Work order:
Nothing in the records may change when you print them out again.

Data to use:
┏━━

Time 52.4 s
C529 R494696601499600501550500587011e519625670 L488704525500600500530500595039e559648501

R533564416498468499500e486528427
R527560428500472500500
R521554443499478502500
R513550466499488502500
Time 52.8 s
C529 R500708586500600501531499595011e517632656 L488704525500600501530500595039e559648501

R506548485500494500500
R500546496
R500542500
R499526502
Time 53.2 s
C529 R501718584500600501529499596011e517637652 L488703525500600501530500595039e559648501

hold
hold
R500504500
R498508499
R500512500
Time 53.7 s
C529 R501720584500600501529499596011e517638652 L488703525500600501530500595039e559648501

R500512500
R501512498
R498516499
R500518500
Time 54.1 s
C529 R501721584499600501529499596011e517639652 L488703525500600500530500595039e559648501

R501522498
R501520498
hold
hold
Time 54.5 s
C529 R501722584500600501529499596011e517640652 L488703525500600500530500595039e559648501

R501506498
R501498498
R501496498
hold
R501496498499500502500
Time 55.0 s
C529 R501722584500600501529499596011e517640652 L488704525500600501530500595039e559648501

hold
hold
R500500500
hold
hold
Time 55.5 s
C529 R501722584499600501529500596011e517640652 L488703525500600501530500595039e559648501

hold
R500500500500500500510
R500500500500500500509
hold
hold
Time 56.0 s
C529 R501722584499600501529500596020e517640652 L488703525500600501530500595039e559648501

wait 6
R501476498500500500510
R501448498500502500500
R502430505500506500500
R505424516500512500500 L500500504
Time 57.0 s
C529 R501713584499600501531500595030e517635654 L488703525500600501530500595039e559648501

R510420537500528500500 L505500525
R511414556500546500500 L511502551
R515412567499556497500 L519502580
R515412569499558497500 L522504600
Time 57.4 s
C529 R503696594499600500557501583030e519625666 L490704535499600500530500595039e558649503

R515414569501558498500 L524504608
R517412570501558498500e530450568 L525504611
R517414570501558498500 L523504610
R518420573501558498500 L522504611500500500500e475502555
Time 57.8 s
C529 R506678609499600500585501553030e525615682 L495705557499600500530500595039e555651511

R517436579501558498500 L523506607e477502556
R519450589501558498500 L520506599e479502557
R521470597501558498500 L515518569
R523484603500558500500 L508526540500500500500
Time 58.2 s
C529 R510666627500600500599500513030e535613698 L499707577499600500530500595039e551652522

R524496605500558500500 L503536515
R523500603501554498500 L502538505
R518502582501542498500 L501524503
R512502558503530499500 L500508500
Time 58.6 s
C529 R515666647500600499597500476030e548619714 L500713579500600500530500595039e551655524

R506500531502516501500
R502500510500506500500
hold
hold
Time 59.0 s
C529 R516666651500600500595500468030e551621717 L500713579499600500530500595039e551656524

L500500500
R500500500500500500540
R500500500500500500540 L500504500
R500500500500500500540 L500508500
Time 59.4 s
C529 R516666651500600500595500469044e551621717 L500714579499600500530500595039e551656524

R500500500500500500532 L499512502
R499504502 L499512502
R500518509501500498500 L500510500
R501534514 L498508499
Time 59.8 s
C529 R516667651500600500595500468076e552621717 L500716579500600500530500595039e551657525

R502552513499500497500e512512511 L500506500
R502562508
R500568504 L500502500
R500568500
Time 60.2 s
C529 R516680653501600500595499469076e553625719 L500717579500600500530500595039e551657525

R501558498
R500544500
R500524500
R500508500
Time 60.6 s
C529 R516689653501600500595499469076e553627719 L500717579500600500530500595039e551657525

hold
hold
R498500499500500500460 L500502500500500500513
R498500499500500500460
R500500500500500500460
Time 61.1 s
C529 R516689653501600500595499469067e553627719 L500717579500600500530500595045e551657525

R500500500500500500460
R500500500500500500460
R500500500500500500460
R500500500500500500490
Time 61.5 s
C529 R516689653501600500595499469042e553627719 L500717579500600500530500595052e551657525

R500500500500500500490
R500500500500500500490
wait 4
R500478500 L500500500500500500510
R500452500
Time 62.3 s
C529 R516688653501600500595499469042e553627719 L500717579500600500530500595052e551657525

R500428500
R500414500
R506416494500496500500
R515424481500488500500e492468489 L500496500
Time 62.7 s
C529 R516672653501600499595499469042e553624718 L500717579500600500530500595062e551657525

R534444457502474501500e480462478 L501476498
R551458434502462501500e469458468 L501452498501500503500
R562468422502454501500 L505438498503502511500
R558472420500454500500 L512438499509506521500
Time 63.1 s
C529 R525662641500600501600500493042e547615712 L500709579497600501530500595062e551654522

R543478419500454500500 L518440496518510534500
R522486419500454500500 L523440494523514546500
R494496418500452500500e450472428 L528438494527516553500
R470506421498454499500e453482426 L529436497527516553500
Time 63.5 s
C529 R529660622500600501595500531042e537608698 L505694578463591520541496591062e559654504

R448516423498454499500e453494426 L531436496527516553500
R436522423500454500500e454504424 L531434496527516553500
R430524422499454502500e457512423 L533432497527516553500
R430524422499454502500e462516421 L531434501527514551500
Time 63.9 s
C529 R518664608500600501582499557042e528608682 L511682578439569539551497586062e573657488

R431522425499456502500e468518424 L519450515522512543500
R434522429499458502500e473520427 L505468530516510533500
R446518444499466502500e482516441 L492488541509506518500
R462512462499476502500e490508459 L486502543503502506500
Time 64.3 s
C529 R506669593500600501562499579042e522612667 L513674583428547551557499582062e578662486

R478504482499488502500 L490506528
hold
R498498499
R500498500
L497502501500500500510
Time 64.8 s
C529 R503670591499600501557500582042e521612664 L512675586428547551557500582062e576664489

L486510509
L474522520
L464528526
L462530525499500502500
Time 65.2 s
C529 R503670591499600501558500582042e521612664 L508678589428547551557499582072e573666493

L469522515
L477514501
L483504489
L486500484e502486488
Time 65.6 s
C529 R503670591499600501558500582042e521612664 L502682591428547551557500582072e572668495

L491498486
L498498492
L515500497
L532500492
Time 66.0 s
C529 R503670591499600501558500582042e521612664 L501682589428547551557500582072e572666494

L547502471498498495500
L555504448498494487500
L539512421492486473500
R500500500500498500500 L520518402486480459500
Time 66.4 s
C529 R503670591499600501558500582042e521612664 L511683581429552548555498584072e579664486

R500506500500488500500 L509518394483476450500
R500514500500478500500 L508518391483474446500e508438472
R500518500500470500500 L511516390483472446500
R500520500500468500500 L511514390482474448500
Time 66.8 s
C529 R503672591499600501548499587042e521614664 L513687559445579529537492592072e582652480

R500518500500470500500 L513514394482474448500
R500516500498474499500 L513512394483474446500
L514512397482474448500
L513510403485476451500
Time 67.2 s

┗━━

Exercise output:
Time 52.4 s
C529 R494696601499600501550500587011e519625670 L488704525500600500530500595039e559648501

R533564416498468499500e486528427
R527560428500472500500
R521554443499478502500
R513550466499488502500
Time 52.8 s
C529 R500708586500600501531499595011e517632656 L488704525500600501530500595039e559648501

R506548485500494500500
R500546496
R500542500
R499526502
Time 53.2 s
C529 R501718584500600501529499596011e517637652 L488703525500600501530500595039e559648501

hold
hold
R500504500
R498508499
R500512500
Time 53.7 s
C529 R501720584500600501529499596011e517638652 L488703525500600501530500595039e559648501

R500512500
R501512498
R498516499
R500518500
Time 54.1 s
C529 R501721584499600501529499596011e517639652 L488703525500600500530500595039e559648501

R501522498
R501520498
hold
hold
Time 54.5 s
C529 R501722584500600501529499596011e517640652 L488703525500600500530500595039e559648501

R501506498
R501498498
R501496498
hold
R501496498499500502500
Time 55.0 s
C529 R501722584500600501529499596011e517640652 L488704525500600501530500595039e559648501

hold
hold
R500500500
hold
hold
Time 55.5 s
C529 R501722584499600501529500596011e517640652 L488703525500600501530500595039e559648501

hold
R500500500500500500510
R500500500500500500509
hold
hold
Time 56.0 s
C529 R501722584499600501529500596020e517640652 L488703525500600501530500595039e559648501

wait 6
R501476498500500500510
R501448498500502500500
R502430505500506500500
R505424516500512500500 L500500504
Time 57.0 s
C529 R501713584499600501531500595030e517635654 L488703525500600501530500595039e559648501

R510420537500528500500 L505500525
R511414556500546500500 L511502551
R515412567499556497500 L519502580
R515412569499558497500 L522504600
Time 57.4 s
C529 R503696594499600500557501583030e519625666 L490704535499600500530500595039e558649503

R515414569501558498500 L524504608
R517412570501558498500e530450568 L525504611
R517414570501558498500 L523504610
R518420573501558498500 L522504611500500500500e475502555
Time 57.8 s
C529 R506678609499600500585501553030e525615682 L495705557499600500530500595039e555651511

R517436579501558498500 L523506607e477502556
R519450589501558498500 L520506599e479502557
R521470597501558498500 L515518569
R523484603500558500500 L508526540500500500500
Time 58.2 s
C529 R510666627500600500599500513030e535613698 L499707577499600500530500595039e551652522

R524496605500558500500 L503536515
R523500603501554498500 L502538505
R518502582501542498500 L501524503
R512502558503530499500 L500508500
Time 58.6 s
C529 R515666647500600499597500476030e548619714 L500713579500600500530500595039e551655524

R506500531502516501500
R502500510500506500500
hold
hold
Time 59.0 s
C529 R516666651500600500595500468030e551621717 L500713579499600500530500595039e551656524

L500500500
R500500500500500500540
R500500500500500500540 L500504500
R500500500500500500540 L500508500
Time 59.4 s
C529 R516666651500600500595500469044e551621717 L500714579499600500530500595039e551656524

R500500500500500500532 L499512502
R499504502 L499512502
R500518509501500498500 L500510500
R501534514 L498508499
Time 59.8 s
C529 R516667651500600500595500468076e552621717 L500716579500600500530500595039e551657525

R502552513499500497500e512512511 L500506500
R502562508
R500568504 L500502500
R500568500
Time 60.2 s
C529 R516680653501600500595499469076e553625719 L500717579500600500530500595039e551657525

R501558498
R500544500
R500524500
R500508500
Time 60.6 s
C529 R516689653501600500595499469076e553627719 L500717579500600500530500595039e551657525

hold
hold
R498500499500500500460 L500502500500500500513
R498500499500500500460
R500500500500500500460
Time 61.1 s
C529 R516689653501600500595499469067e553627719 L500717579500600500530500595045e551657525

R500500500500500500460
R500500500500500500460
R500500500500500500460
R500500500500500500490
Time 61.5 s
C529 R516689653501600500595499469042e553627719 L500717579500600500530500595052e551657525

R500500500500500500490
R500500500500500500490
wait 4
R500478500 L500500500500500500510
R500452500
Time 62.3 s
C529 R516688653501600500595499469042e553627719 L500717579500600500530500595052e551657525

R500428500
R500414500
R506416494500496500500
R515424481500488500500e492468489 L500496500
Time 62.7 s
C529 R516672653501600499595499469042e553624718 L500717579500600500530500595062e551657525

R534444457502474501500e480462478 L501476498
R551458434502462501500e469458468 L501452498501500503500
R562468422502454501500 L505438498503502511500
R558472420500454500500 L512438499509506521500
Time 63.1 s
C529 R525662641500600501600500493042e547615712 L500709579497600501530500595062e551654522

R543478419500454500500 L518440496518510534500
R522486419500454500500 L523440494523514546500
R494496418500452500500e450472428 L528438494527516553500
R470506421498454499500e453482426 L529436497527516553500
Time 63.5 s
C529 R529660622500600501595500531042e537608698 L505694578463591520541496591062e559654504

R448516423498454499500e453494426 L531436496527516553500
R436522423500454500500e454504424 L531434496527516553500
R430524422499454502500e457512423 L533432497527516553500
R430524422499454502500e462516421 L531434501527514551500
Time 63.9 s
C529 R518664608500600501582499557042e528608682 L511682578439569539551497586062e573657488

R431522425499456502500e468518424 L519450515522512543500
R434522429499458502500e473520427 L505468530516510533500
R446518444499466502500e482516441 L492488541509506518500
R462512462499476502500e490508459 L486502543503502506500
Time 64.3 s
C529 R506669593500600501562499579042e522612667 L513674583428547551557499582062e578662486

R478504482499488502500 L490506528
hold
R498498499
R500498500
L497502501500500500510
Time 64.8 s
C529 R503670591499600501557500582042e521612664 L512675586428547551557500582062e576664489

L486510509
L474522520
L464528526
L462530525499500502500
Time 65.2 s
C529 R503670591499600501558500582042e521612664 L508678589428547551557499582072e573666493

L469522515
L477514501
L483504489
L486500484e502486488
Time 65.6 s
C529 R503670591499600501558500582042e521612664 L502682591428547551557500582072e572668495

L491498486
L498498492
L515500497
L532500492
Time 66.0 s
C529 R503670591499600501558500582042e521612664 L501682589428547551557500582072e572666494

L547502471498498495500
L555504448498494487500
L539512421492486473500
R500500500500498500500 L520518402486480459500
Time 66.4 s
C529 R503670591499600501558500582042e521612664 L511683581429552548555498584072e579664486

R500506500500488500500 L509518394483476450500
R500514500500478500500 L508518391483474446500e508438472
R500518500500470500500 L511516390483472446500
R500520500500468500500 L511514390482474448500
Time 66.8 s
C529 R503672591499600501548499587042e521614664 L513687559445579529537492592072e582652480

R500518500500470500500 L513514394482474448500
R500516500498474499500 L513512394483474446500
L514512397482474448500
L513510403485476451500
Time 67.2 s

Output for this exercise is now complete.